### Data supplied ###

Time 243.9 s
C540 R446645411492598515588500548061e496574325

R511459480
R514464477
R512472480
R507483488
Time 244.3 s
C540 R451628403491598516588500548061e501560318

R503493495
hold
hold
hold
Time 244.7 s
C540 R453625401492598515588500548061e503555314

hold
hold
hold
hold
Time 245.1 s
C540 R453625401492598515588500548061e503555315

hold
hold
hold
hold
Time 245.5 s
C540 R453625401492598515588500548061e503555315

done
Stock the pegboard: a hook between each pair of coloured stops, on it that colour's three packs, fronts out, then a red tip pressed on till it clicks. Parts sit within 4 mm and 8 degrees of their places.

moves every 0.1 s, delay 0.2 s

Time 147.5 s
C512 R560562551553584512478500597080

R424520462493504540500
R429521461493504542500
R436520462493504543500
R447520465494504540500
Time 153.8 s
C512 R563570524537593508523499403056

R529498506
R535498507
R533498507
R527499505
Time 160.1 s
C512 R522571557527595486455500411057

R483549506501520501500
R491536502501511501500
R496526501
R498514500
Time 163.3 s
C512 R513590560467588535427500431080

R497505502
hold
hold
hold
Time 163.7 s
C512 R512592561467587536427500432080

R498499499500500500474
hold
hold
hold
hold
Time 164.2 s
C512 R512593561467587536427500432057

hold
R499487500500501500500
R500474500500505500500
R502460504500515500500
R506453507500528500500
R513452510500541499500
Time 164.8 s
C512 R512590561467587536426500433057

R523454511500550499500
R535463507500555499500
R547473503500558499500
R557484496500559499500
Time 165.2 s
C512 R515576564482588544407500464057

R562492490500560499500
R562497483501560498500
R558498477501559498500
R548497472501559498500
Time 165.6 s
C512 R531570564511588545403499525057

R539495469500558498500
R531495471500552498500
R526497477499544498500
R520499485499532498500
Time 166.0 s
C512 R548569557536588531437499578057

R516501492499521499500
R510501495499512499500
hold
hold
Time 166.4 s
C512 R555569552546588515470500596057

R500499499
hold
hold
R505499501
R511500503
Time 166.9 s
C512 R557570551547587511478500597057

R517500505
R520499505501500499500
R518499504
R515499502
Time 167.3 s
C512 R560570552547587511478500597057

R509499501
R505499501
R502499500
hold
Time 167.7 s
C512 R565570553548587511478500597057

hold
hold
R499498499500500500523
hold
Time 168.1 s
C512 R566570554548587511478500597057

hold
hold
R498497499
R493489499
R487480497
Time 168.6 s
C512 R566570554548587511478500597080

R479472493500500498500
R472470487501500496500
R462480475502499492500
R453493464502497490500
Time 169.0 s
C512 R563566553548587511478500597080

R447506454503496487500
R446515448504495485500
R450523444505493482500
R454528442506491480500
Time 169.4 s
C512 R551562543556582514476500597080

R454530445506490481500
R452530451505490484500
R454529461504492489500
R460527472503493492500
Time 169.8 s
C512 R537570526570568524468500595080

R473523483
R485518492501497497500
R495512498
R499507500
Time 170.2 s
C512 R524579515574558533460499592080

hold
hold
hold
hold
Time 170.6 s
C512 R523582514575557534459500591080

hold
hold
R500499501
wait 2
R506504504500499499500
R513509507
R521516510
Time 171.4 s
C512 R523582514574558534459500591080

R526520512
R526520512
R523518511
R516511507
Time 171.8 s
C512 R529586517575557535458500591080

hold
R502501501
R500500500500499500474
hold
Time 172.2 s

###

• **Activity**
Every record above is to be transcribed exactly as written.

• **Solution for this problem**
Time 243.9 s
C540 R446645411492598515588500548061e496574325

R511459480
R514464477
R512472480
R507483488
Time 244.3 s
C540 R451628403491598516588500548061e501560318

R503493495
hold
hold
hold
Time 244.7 s
C540 R453625401492598515588500548061e503555314

hold
hold
hold
hold
Time 245.1 s
C540 R453625401492598515588500548061e503555315

hold
hold
hold
hold
Time 245.5 s
C540 R453625401492598515588500548061e503555315

done
Stock the pegboard: a hook between each pair of coloured stops, on it that colour's three packs, fronts out, then a red tip pressed on till it clicks. Parts sit within 4 mm and 8 degrees of their places.

moves every 0.1 s, delay 0.2 s

Time 147.5 s
C512 R560562551553584512478500597080

R424520462493504540500
R429521461493504542500
R436520462493504543500
R447520465494504540500
Time 153.8 s
C512 R563570524537593508523499403056

R529498506
R535498507
R533498507
R527499505
Time 160.1 s
C512 R522571557527595486455500411057

R483549506501520501500
R491536502501511501500
R496526501
R498514500
Time 163.3 s
C512 R513590560467588535427500431080

R497505502
hold
hold
hold
Time 163.7 s
C512 R512592561467587536427500432080

R498499499500500500474
hold
hold
hold
hold
Time 164.2 s
C512 R512593561467587536427500432057

hold
R499487500500501500500
R500474500500505500500
R502460504500515500500
R506453507500528500500
R513452510500541499500
Time 164.8 s
C512 R512590561467587536426500433057

R523454511500550499500
R535463507500555499500
R547473503500558499500
R557484496500559499500
Time 165.2 s
C512 R515576564482588544407500464057

R562492490500560499500
R562497483501560498500
R558498477501559498500
R548497472501559498500
Time 165.6 s
C512 R531570564511588545403499525057

R539495469500558498500
R531495471500552498500
R526497477499544498500
R520499485499532498500
Time 166.0 s
C512 R548569557536588531437499578057

R516501492499521499500
R510501495499512499500
hold
hold
Time 166.4 s
C512 R555569552546588515470500596057

R500499499
hold
hold
R505499501
R511500503
Time 166.9 s
C512 R557570551547587511478500597057

R517500505
R520499505501500499500
R518499504
R515499502
Time 167.3 s
C512 R560570552547587511478500597057

R509499501
R505499501
R502499500
hold
Time 167.7 s
C512 R565570553548587511478500597057

hold
hold
R499498499500500500523
hold
Time 168.1 s
C512 R566570554548587511478500597057

hold
hold
R498497499
R493489499
R487480497
Time 168.6 s
C512 R566570554548587511478500597080

R479472493500500498500
R472470487501500496500
R462480475502499492500
R453493464502497490500
Time 169.0 s
C512 R563566553548587511478500597080

R447506454503496487500
R446515448504495485500
R450523444505493482500
R454528442506491480500
Time 169.4 s
C512 R551562543556582514476500597080

R454530445506490481500
R452530451505490484500
R454529461504492489500
R460527472503493492500
Time 169.8 s
C512 R537570526570568524468500595080

R473523483
R485518492501497497500
R495512498
R499507500
Time 170.2 s
C512 R524579515574558533460499592080

hold
hold
hold
hold
Time 170.6 s
C512 R523582514575557534459500591080

hold
hold
R500499501
wait 2
R506504504500499499500
R513509507
R521516510
Time 171.4 s
C512 R523582514574558534459500591080

R526520512
R526520512
R523518511
R516511507
Time 171.8 s
C512 R529586517575557535458500591080

hold
R502501501
R500500500500499500474
hold
Time 172.2 s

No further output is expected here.